DARPA seeks In Pixel Intelligent Processing tech

On March 24, the Defense Advanced Research Projects Agency (DARPA) posted a notice of future artificial intelligence exploration opportunity: In Pixel Intelligent Processing (IP2).

The purpose of this Special Notice (SN) is to provide public notification of additional research areas of interest to the Defense Advanced Research Projects Agency (DARPA), specifically the Artificial Intelligence Exploration (AIE) program. The mission of the Defense Advanced Research Projects Agency (DARPA) is to make strategic, early investments in science and technology that will have long-term positive impact on our Nation’s security. In support of this mission, DARPA has pioneered groundbreaking research and development (R&D) in Artificial Intelligence (AI) for more than five decades. Today, DARPA continues to lead innovation in AI research through a large, diverse portfolio of fundamental and applied R&D AI programs aimed at shaping a future for AI technology where machines may serve as trusted and collaborative partners in solving problems of importance to national security.

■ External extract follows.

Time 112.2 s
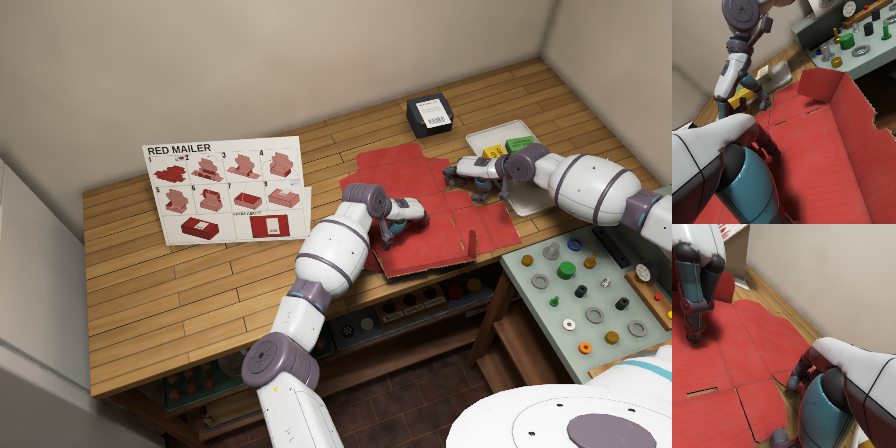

The AIE program is one key element of DARPA’s broader AI investment strategy that will help ensure the U.S. maintains a technological advantage in this critical area. Past DARPA AI investments facilitated the advancement of “first wave” (rule based) and “second wave” (statistical learning based) AI technologies. DARPA-funded R&D enabled some of the first successes in AI, such as expert systems and search, and more recently has advanced machine learning algorithms and hardware. DARPA is now interested in researching and developing “third wave” AI theory and applications that address the limitations of first and second wave technologies.

At this time, the DARPA Microsystems Technology Office (MTO) is interested in the following research area to be announced as a potential AIE topic under the Artificial Intelligence Exploration program:

In Pixel Intelligent Processing (IP2)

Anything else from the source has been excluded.